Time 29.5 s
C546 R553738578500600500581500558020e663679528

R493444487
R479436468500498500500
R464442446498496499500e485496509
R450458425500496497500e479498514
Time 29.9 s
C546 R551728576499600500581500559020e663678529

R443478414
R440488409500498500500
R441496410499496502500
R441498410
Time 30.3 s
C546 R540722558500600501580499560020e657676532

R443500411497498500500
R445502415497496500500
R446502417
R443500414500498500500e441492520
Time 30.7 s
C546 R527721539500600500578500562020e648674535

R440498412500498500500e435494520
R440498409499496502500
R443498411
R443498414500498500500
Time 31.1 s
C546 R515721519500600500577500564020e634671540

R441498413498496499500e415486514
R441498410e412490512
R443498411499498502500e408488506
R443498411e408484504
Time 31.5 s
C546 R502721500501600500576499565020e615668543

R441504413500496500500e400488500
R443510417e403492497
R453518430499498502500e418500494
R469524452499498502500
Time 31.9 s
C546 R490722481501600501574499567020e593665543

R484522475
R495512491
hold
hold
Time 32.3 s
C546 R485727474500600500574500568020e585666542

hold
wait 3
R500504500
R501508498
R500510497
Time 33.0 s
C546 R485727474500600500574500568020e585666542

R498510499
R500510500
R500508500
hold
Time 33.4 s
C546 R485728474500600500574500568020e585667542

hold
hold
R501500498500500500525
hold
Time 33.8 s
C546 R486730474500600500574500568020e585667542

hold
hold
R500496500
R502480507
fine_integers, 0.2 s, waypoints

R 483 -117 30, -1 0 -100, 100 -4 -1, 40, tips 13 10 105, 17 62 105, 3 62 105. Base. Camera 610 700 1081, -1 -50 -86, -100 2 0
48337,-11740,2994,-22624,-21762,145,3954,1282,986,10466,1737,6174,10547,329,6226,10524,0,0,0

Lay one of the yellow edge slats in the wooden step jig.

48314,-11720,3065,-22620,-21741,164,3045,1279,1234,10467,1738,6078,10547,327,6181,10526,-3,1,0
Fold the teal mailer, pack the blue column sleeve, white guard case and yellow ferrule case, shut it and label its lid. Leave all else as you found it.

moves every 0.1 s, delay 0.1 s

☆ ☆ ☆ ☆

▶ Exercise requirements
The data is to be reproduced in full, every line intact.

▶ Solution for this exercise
Time 29.5 s
C546 R553738578500600500581500558020e663679528

R493444487
R479436468500498500500
R464442446498496499500e485496509
R450458425500496497500e479498514
Time 29.9 s
C546 R551728576499600500581500559020e663678529

R443478414
R440488409500498500500
R441496410499496502500
R441498410
Time 30.3 s
C546 R540722558500600501580499560020e657676532

R443500411497498500500
R445502415497496500500
R446502417
R443500414500498500500e441492520
Time 30.7 s
C546 R527721539500600500578500562020e648674535

R440498412500498500500e435494520
R440498409499496502500
R443498411
R443498414500498500500
Time 31.1 s
C546 R515721519500600500577500564020e634671540

R441498413498496499500e415486514
R441498410e412490512
R443498411499498502500e408488506
R443498411e408484504
Time 31.5 s
C546 R502721500501600500576499565020e615668543

R441504413500496500500e400488500
R443510417e403492497
R453518430499498502500e418500494
R469524452499498502500
Time 31.9 s
C546 R490722481501600501574499567020e593665543

R484522475
R495512491
hold
hold
Time 32.3 s
C546 R485727474500600500574500568020e585666542

hold
wait 3
R500504500
R501508498
R500510497
Time 33.0 s
C546 R485727474500600500574500568020e585666542

R498510499
R500510500
R500508500
hold
Time 33.4 s
C546 R485728474500600500574500568020e585667542

hold
hold
R501500498500500500525
hold
Time 33.8 s
C546 R486730474500600500574500568020e585667542

hold
hold
R500496500
R502480507
fine_integers, 0.2 s, waypoints

R 483 -117 30, -1 0 -100, 100 -4 -1, 40, tips 13 10 105, 17 62 105, 3 62 105. Base. Camera 610 700 1081, -1 -50 -86, -100 2 0
48337,-11740,2994,-22624,-21762,145,3954,1282,986,10466,1737,6174,10547,329,6226,10524,0,0,0

Lay one of the yellow edge slats in the wooden step jig.

48314,-11720,3065,-22620,-21741,164,3045,1279,1234,10467,1738,6078,10547,327,6181,10526,-3,1,0
Fold the teal mailer, pack the blue column sleeve, white guard case and yellow ferrule case, shut it and label its lid. Leave all else as you found it.

moves every 0.1 s, delay 0.1 s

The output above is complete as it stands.